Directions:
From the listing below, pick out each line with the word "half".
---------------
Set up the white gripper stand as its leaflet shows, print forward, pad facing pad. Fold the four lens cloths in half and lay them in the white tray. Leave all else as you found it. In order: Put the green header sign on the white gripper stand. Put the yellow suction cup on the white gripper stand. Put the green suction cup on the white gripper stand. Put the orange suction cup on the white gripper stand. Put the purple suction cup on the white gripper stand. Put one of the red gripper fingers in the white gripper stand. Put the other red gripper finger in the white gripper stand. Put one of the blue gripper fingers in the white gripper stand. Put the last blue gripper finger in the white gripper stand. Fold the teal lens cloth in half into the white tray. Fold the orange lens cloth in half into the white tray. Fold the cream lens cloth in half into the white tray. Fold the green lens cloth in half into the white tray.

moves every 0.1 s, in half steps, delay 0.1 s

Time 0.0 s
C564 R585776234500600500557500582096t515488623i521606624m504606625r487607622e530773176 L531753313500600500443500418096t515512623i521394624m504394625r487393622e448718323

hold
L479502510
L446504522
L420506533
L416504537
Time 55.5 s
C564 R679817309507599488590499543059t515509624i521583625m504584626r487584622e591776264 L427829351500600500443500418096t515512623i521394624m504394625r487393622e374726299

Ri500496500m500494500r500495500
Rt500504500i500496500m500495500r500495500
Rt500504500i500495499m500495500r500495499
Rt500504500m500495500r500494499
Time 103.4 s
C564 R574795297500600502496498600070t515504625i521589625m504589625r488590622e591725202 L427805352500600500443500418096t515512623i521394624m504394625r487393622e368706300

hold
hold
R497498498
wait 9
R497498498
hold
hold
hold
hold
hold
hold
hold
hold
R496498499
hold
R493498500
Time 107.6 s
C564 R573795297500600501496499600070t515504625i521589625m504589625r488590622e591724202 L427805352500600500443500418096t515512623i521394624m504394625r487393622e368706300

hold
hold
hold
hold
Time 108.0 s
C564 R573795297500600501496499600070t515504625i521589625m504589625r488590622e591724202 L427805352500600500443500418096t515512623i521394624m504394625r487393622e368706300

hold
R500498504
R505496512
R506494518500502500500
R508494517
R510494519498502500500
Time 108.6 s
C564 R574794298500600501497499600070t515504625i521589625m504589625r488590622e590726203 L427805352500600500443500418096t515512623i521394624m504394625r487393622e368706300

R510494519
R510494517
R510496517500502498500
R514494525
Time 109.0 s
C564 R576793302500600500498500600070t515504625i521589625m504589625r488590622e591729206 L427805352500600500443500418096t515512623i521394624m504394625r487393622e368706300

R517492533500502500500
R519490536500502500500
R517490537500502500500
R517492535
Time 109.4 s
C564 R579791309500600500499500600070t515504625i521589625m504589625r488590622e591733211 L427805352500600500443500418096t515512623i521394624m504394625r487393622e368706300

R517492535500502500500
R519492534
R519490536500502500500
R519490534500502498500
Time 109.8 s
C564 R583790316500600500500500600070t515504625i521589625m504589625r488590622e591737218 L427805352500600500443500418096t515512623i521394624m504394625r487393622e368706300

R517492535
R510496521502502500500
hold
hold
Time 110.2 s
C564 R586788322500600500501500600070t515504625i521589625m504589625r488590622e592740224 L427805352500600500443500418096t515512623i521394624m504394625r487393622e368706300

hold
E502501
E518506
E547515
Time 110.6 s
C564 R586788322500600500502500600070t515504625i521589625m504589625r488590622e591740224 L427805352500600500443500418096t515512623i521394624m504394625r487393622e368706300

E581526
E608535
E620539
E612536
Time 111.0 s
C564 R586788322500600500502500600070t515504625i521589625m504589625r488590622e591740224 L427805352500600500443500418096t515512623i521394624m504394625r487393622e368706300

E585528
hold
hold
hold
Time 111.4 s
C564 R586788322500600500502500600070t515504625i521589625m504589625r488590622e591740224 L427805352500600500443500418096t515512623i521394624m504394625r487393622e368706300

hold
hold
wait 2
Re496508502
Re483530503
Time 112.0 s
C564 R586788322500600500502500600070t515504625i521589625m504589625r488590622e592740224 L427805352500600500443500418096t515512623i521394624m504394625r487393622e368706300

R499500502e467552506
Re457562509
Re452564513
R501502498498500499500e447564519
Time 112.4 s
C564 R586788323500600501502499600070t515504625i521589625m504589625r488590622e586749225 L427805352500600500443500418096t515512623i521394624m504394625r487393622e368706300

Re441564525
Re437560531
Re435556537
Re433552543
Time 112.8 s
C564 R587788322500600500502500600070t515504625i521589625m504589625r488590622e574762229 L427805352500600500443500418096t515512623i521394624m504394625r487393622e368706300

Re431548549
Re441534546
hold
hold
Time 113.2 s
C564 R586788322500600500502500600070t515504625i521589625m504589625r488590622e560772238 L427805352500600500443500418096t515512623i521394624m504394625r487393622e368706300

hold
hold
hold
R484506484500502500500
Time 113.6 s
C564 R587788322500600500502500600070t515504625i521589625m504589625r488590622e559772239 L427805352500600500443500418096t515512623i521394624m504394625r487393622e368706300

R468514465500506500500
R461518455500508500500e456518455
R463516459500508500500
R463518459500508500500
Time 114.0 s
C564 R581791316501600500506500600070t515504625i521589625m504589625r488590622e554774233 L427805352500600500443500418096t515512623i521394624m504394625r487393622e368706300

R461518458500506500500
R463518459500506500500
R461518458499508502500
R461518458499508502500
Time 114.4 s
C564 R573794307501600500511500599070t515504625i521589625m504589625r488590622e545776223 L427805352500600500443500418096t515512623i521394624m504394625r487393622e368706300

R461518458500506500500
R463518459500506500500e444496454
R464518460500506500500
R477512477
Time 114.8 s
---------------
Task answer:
Set up the white gripper stand as its leaflet shows, print forward, pad facing pad. Fold the four lens cloths in half and lay them in the white tray. Leave all else as you found it. In order: Put the green header sign on the white gripper stand. Put the yellow suction cup on the white gripper stand. Put the green suction cup on the white gripper stand. Put the orange suction cup on the white gripper stand. Put the purple suction cup on the white gripper stand. Put one of the red gripper fingers in the white gripper stand. Put the other red gripper finger in the white gripper stand. Put one of the blue gripper fingers in the white gripper stand. Put the last blue gripper finger in the white gripper stand. Fold the teal lens cloth in half into the white tray. Fold the orange lens cloth in half into the white tray. Fold the cream lens cloth in half into the white tray. Fold the green lens cloth in half into the white tray.
moves every 0.1 s, in half steps, delay 0.1 s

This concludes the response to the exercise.